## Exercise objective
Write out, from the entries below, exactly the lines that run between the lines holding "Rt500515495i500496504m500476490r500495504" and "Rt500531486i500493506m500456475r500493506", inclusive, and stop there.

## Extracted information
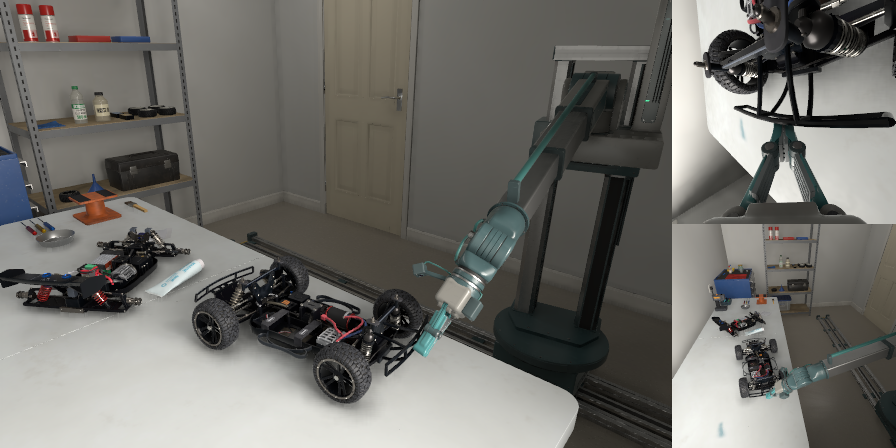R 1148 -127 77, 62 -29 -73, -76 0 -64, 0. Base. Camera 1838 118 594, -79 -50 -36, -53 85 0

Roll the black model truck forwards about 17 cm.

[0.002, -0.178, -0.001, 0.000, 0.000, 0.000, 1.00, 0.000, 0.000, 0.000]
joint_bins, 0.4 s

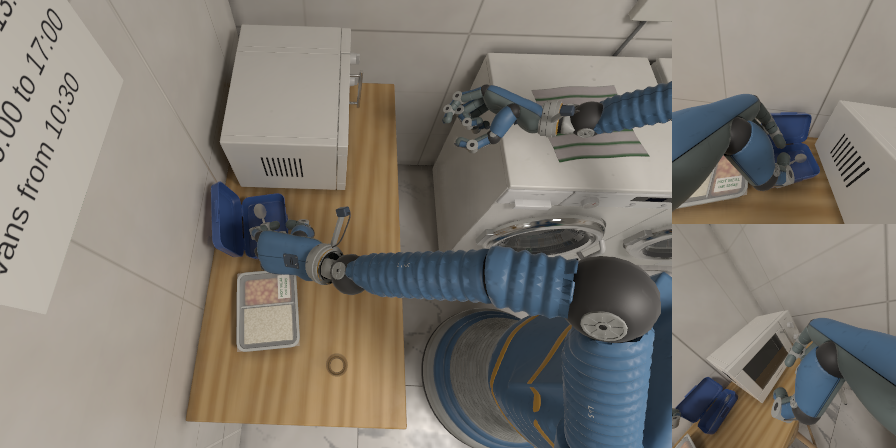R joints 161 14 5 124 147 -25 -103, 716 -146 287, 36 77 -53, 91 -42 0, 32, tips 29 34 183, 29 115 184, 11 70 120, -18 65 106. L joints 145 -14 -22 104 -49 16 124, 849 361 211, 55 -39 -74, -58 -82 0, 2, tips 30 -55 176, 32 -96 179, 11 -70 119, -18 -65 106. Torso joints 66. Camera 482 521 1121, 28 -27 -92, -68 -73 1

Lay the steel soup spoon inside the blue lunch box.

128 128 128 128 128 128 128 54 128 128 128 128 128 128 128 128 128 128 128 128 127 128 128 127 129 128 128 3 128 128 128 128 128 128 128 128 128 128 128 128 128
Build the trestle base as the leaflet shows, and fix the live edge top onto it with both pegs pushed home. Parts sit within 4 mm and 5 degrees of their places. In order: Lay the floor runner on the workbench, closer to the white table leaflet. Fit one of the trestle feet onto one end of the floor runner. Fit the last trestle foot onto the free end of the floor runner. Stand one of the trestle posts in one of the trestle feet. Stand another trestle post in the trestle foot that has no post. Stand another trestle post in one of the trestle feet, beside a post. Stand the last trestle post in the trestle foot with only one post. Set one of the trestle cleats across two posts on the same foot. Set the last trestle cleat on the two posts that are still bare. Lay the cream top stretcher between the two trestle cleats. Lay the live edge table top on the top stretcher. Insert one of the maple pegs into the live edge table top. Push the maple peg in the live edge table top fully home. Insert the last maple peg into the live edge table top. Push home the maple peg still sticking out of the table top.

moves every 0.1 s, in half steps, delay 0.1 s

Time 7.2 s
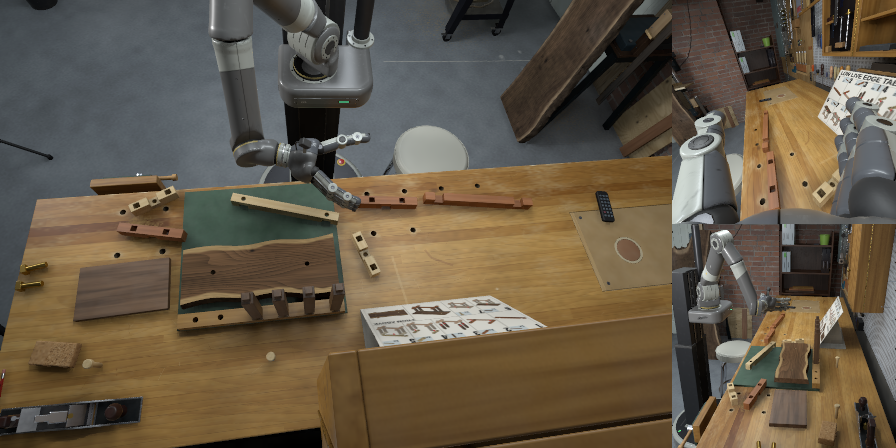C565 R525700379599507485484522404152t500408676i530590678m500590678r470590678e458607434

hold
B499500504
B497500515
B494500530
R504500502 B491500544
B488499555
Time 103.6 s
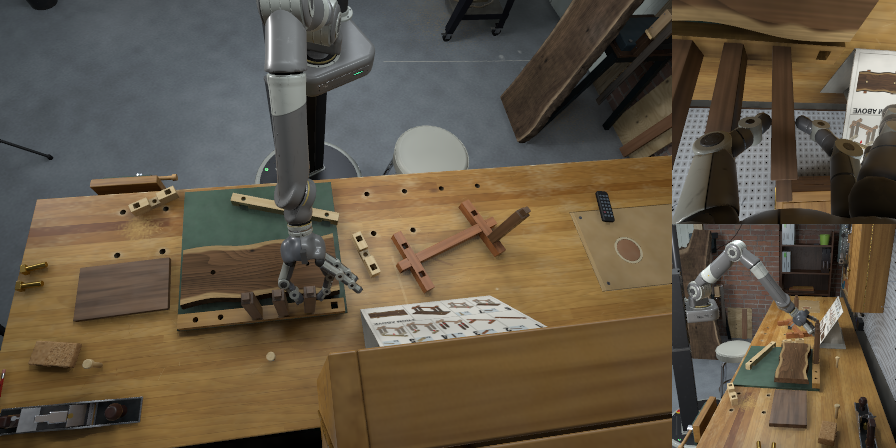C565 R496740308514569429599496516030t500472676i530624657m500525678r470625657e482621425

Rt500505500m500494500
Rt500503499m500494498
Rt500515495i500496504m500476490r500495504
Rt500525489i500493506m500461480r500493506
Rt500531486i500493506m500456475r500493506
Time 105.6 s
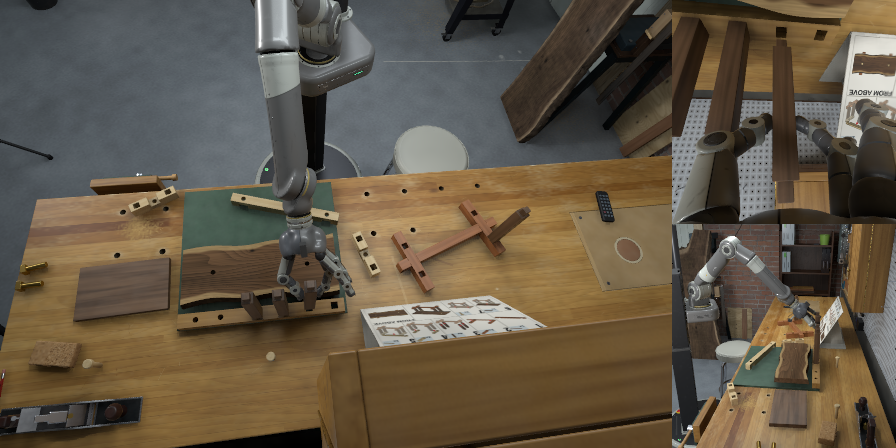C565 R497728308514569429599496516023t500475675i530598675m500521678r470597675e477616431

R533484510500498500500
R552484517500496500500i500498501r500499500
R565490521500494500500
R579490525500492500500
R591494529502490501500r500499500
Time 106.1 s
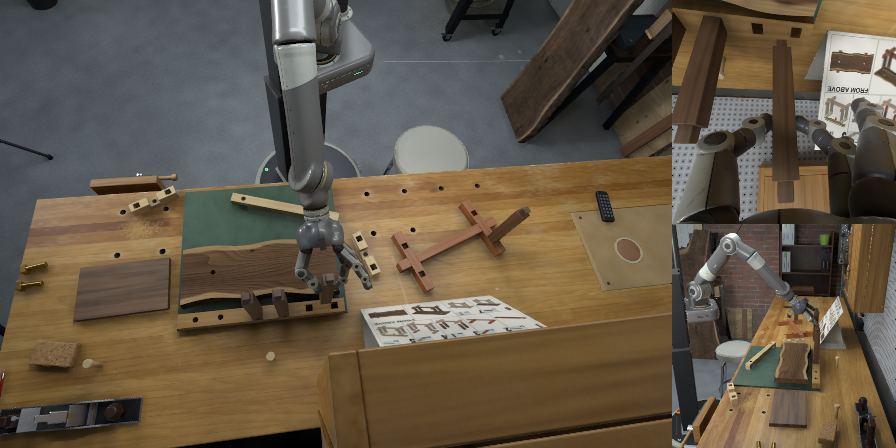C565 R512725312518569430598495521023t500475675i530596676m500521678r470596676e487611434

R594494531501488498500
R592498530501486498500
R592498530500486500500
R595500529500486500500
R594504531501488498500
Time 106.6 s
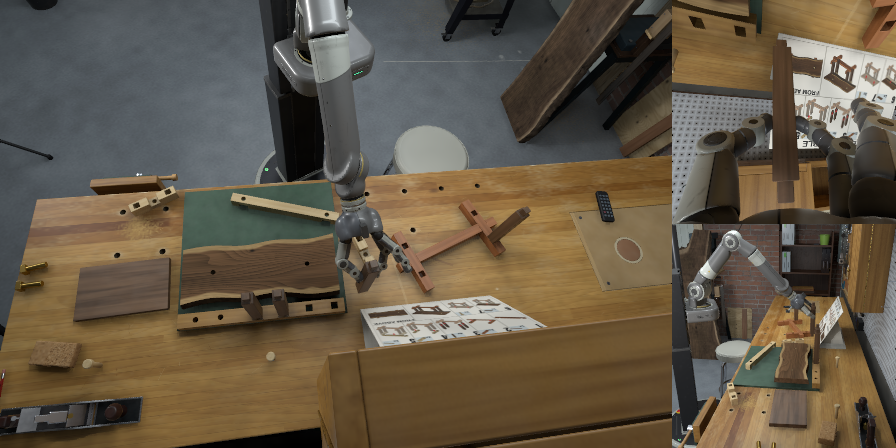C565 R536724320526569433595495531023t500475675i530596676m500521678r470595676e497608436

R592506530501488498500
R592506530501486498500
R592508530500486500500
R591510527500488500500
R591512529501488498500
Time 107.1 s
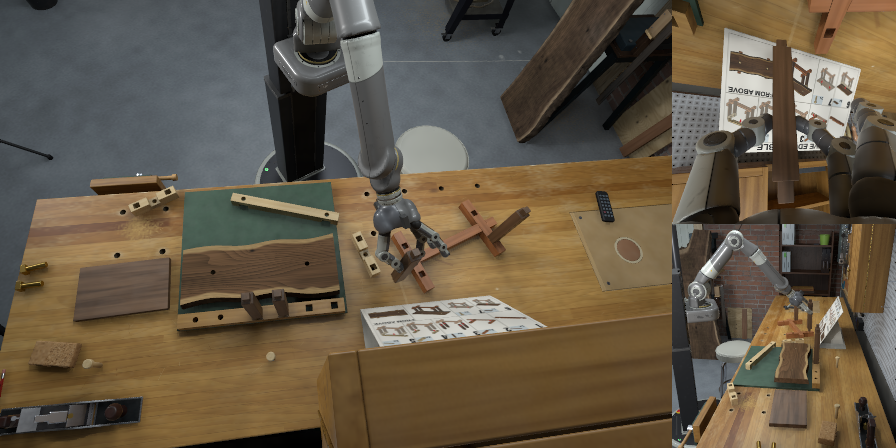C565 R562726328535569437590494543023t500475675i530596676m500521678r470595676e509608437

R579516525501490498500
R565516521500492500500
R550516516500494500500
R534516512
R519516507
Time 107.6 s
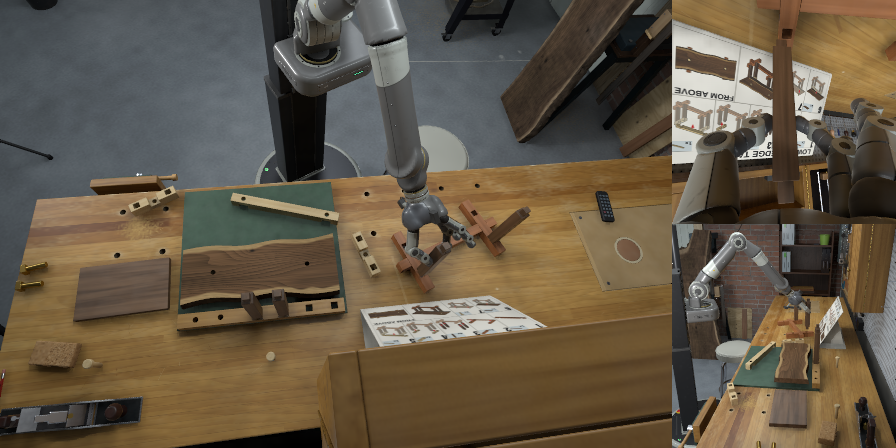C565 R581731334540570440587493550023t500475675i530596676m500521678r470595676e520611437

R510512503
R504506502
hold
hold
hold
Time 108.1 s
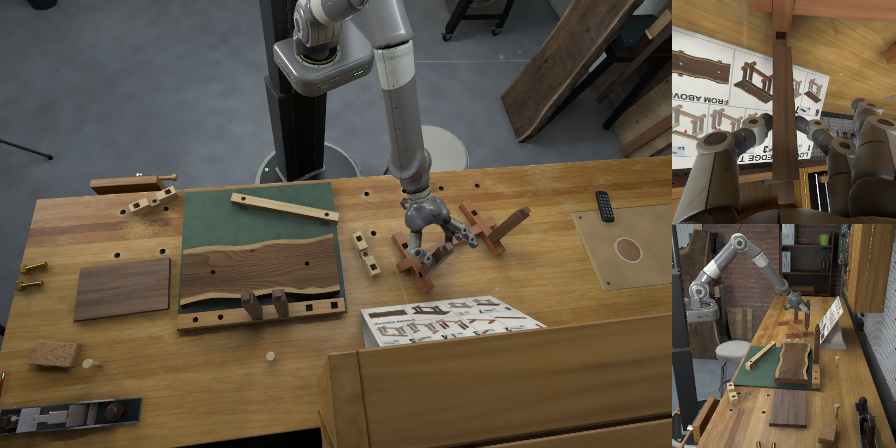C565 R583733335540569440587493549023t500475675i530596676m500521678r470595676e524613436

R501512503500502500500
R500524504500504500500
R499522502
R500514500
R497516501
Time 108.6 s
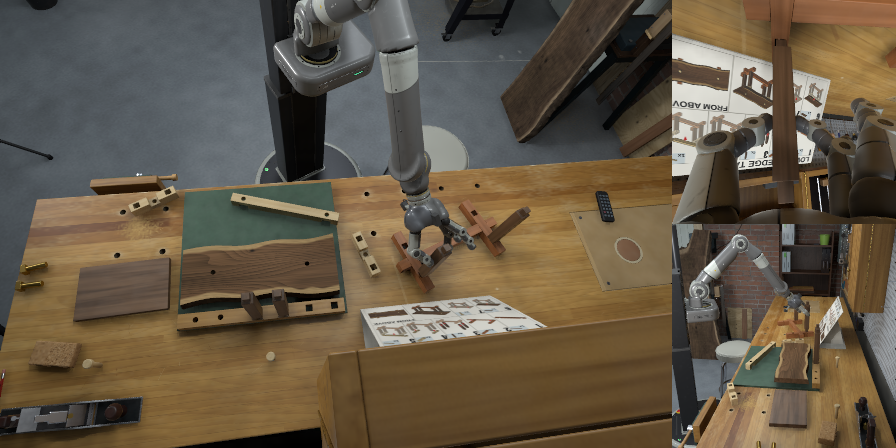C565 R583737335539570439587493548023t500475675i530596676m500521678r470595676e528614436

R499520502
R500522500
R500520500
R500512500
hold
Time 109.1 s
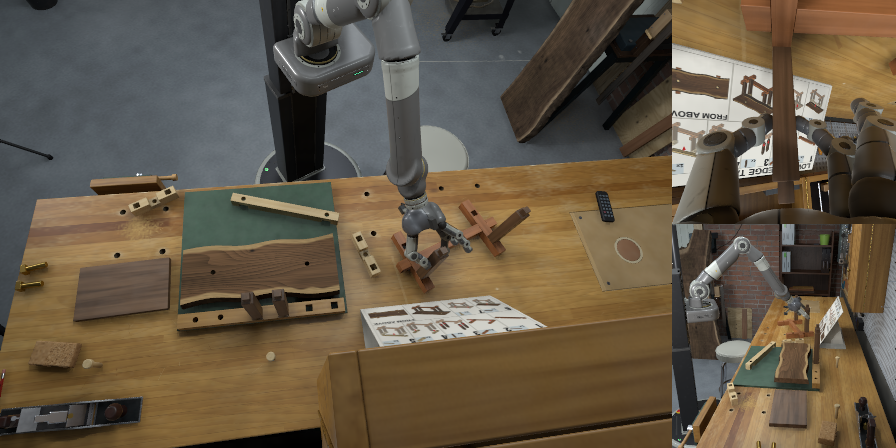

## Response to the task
Rt500515495i500496504m500476490r500495504
Rt500525489i500493506m500461480r500493506
Rt500531486i500493506m500456475r500493506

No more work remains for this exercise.